(1.) This appeal under section 10F of the Companies Act, 1956 arises from an order dated January 7, 2011 on a petition under section 111A of the Act. A solitary point has been canvassed on behalf the appellant company. The appellant refers to a judgment reported at (Aska Investments Put. Ltd. vs. Grob Tea Company Ltd., 2005 1 CalHN 659) where the company Judge is said to have held that the violation of either Regulation 7 or Regulation 10 of the Securities and Exchange Board of India (Substantial Acquisition of Shares and Takeover) Regulations, 1997 would meet with the same consequence. The appellant suggests that in the light of such view expressed by this Court, the order impugned is liable to be set aside.

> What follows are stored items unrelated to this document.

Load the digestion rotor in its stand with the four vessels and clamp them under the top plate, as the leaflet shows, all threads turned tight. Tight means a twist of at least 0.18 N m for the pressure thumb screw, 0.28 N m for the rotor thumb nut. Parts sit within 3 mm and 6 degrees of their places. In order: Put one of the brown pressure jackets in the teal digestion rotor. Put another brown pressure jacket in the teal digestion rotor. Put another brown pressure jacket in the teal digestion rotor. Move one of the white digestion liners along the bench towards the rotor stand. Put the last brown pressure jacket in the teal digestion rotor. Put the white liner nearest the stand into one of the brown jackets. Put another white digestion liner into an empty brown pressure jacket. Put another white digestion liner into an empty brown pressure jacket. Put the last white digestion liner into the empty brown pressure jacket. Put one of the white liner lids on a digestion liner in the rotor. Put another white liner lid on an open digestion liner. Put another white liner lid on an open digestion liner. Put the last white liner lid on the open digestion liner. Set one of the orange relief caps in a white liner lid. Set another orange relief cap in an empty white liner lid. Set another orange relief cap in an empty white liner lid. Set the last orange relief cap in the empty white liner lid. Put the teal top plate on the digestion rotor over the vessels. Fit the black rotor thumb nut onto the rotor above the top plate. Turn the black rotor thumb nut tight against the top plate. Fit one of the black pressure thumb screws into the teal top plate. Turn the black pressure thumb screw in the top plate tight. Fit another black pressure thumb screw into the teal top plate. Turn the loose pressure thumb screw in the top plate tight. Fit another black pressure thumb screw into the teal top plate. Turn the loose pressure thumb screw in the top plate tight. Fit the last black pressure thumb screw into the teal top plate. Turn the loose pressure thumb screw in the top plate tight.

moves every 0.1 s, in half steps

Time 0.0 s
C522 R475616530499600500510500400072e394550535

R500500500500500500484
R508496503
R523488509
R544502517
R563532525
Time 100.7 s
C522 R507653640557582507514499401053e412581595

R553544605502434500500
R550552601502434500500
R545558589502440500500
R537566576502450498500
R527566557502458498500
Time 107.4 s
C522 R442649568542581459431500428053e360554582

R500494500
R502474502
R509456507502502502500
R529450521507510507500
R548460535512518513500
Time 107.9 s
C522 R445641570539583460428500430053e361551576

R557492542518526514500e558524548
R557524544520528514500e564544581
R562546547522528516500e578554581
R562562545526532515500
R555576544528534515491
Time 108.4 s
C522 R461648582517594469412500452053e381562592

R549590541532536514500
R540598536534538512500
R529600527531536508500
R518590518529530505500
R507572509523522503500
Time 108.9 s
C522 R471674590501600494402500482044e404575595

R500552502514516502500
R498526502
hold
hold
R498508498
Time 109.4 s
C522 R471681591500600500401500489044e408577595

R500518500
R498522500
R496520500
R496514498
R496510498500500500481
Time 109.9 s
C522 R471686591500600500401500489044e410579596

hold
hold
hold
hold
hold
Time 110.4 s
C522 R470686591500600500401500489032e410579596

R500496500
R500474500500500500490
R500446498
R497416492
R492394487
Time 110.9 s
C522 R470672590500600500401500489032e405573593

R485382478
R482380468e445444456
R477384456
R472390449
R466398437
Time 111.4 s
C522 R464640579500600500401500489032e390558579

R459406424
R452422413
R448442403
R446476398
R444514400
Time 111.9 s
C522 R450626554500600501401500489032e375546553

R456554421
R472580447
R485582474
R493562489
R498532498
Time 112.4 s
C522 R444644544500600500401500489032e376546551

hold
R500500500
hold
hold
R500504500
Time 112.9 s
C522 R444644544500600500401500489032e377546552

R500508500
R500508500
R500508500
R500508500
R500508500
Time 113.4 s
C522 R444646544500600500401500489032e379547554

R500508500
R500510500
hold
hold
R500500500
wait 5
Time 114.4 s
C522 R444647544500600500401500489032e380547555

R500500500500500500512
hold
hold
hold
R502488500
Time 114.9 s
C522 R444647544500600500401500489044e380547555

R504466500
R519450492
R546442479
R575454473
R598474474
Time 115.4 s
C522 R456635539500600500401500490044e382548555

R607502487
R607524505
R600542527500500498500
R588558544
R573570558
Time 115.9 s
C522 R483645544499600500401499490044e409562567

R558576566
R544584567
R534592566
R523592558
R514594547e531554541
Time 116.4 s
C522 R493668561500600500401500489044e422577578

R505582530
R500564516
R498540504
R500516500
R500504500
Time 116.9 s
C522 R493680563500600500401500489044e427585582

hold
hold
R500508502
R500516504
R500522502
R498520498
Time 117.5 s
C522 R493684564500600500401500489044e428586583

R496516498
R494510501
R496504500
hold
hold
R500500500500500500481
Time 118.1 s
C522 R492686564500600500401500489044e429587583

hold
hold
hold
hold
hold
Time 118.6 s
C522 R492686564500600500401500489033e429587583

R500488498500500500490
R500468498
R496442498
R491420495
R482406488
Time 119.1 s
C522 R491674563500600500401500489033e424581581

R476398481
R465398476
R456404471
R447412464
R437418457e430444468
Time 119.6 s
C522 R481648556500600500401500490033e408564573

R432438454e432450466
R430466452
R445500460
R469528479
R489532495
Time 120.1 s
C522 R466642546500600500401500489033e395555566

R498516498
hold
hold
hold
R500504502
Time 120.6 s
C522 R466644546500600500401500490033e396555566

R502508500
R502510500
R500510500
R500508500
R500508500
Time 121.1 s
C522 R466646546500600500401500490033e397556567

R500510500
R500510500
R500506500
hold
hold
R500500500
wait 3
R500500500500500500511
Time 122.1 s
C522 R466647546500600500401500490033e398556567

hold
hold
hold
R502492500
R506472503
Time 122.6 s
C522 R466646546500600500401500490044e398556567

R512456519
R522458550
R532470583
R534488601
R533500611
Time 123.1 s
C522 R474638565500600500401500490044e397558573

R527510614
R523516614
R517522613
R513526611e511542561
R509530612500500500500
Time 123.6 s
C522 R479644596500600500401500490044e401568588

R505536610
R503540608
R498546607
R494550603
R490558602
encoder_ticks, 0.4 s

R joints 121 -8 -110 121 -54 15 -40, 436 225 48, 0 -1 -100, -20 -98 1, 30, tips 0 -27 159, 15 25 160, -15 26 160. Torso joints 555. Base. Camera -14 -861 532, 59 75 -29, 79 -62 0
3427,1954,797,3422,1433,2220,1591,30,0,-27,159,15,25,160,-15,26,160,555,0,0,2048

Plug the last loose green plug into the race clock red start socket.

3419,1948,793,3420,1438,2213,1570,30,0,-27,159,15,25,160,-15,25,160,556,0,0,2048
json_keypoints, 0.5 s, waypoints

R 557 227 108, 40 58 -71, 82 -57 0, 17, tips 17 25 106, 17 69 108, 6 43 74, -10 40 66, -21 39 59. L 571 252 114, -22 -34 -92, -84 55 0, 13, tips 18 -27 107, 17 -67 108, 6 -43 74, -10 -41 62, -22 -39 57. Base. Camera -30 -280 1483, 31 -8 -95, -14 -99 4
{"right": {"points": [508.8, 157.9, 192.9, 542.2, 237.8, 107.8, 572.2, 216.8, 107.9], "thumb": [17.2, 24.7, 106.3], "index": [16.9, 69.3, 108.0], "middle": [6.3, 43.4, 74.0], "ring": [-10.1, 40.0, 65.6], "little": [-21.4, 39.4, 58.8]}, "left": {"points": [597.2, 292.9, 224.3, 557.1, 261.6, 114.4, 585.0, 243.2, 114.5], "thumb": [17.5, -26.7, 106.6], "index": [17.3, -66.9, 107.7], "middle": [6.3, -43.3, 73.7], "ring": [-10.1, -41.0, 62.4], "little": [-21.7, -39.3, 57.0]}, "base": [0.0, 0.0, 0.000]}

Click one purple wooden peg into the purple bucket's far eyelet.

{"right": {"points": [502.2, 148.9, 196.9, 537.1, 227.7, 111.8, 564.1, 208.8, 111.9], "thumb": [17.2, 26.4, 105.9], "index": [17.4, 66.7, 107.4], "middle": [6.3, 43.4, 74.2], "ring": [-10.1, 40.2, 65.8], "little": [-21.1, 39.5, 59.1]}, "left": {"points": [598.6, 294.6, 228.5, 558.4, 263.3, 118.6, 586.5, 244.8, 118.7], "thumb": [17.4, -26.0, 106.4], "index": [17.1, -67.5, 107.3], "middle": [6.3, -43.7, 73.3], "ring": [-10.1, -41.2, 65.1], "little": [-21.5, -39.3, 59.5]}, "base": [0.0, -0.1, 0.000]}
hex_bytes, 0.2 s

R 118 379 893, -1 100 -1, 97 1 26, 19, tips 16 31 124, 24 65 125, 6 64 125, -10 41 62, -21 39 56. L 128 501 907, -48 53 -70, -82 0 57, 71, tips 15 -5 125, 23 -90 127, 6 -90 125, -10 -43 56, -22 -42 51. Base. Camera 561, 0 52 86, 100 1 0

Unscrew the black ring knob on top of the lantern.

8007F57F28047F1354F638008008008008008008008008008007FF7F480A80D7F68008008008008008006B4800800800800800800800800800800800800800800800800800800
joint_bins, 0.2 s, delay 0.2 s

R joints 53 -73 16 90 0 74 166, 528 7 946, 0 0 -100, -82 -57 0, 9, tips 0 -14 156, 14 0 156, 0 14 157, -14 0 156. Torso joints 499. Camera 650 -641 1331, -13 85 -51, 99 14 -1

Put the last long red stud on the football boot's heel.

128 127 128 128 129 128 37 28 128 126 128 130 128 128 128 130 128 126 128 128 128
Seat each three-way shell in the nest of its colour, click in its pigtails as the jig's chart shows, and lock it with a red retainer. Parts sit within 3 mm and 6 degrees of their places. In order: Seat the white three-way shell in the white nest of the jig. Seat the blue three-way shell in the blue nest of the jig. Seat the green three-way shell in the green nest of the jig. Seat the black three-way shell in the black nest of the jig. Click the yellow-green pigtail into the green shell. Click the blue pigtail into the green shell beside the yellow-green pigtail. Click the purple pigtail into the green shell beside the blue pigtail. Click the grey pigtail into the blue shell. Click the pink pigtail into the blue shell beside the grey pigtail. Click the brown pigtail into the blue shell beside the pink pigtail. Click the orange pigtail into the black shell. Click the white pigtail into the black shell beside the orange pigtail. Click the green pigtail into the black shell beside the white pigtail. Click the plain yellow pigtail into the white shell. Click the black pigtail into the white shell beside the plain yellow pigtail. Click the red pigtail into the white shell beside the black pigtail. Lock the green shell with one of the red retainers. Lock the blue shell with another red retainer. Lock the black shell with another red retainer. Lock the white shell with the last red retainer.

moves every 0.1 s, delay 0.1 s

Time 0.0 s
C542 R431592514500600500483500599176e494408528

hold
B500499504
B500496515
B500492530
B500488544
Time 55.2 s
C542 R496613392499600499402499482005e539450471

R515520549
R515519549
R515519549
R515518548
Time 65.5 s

(2.) The company carried an application for rectification of its register of members under section 111A to the Company Law Board complaining that the acquisition of the subject shares was in derogation of the said Regulations of 1997 and, as a consequence, the transfer of the shares allowed by the company without being aware of the violation was liable to be undone and the register rectified. The appellant also levelled charges of the provisions of the Securities and Exchange Board of India (Prohibition of Insider Trading) Regulations, 1992 and the Foreign Exchange Management Act, 1999 being violated by the respondents in acquiring the subject shares. According to the appellant, the real transferee of the shares was a non-resident Indian and the acquisition of the shares was in breach of Regulation 13 of the 1992 Regulations.
(3.) The CLB framed three issues. The first was whether upon an acquirer of shares failing to discharge the obligation imposed by Regulation 7 of the Takeover Regulations, the acquisition itself was bad and the transfer of the relevant shares in the name of the transferee had to be undone. The second issue framed was as to whether there was any violation of Regulation 7 of the Takeover Regulations or Regulation 13 of the Insider Trading Regulations. The third issue was as to whether the petitioner before it, the appellant herein, was entitled to any relief.